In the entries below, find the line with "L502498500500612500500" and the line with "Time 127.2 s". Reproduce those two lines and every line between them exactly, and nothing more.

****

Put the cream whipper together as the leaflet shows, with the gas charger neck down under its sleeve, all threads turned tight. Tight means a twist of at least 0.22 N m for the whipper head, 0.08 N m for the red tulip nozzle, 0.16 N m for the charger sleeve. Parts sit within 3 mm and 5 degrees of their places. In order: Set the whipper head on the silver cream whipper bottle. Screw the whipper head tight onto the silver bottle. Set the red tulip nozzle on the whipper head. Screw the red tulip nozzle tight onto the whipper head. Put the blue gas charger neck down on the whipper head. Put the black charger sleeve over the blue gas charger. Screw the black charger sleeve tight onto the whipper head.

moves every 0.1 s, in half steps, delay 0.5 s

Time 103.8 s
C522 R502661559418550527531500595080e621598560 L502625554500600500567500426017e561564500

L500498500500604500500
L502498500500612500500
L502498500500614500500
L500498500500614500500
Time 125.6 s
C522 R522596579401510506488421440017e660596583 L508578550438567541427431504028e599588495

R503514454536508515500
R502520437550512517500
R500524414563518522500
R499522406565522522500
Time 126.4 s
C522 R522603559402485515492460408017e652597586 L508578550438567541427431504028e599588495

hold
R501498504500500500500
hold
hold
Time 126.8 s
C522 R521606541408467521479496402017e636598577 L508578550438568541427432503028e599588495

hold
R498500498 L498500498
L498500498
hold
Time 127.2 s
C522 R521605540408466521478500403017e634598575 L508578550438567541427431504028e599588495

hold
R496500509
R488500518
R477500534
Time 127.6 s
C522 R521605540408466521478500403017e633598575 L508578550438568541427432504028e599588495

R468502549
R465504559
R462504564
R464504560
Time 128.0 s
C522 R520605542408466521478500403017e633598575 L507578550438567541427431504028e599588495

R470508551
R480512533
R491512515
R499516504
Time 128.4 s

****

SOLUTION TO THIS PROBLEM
L502498500500612500500
L502498500500614500500
L500498500500614500500
Time 125.6 s
C522 R522596579401510506488421440017e660596583 L508578550438567541427431504028e599588495

R503514454536508515500
R502520437550512517500
R500524414563518522500
R499522406565522522500
Time 126.4 s
C522 R522603559402485515492460408017e652597586 L508578550438567541427431504028e599588495

hold
R501498504500500500500
hold
hold
Time 126.8 s
C522 R521606541408467521479496402017e636598577 L508578550438568541427432503028e599588495

hold
R498500498 L498500498
L498500498
hold
Time 127.2 s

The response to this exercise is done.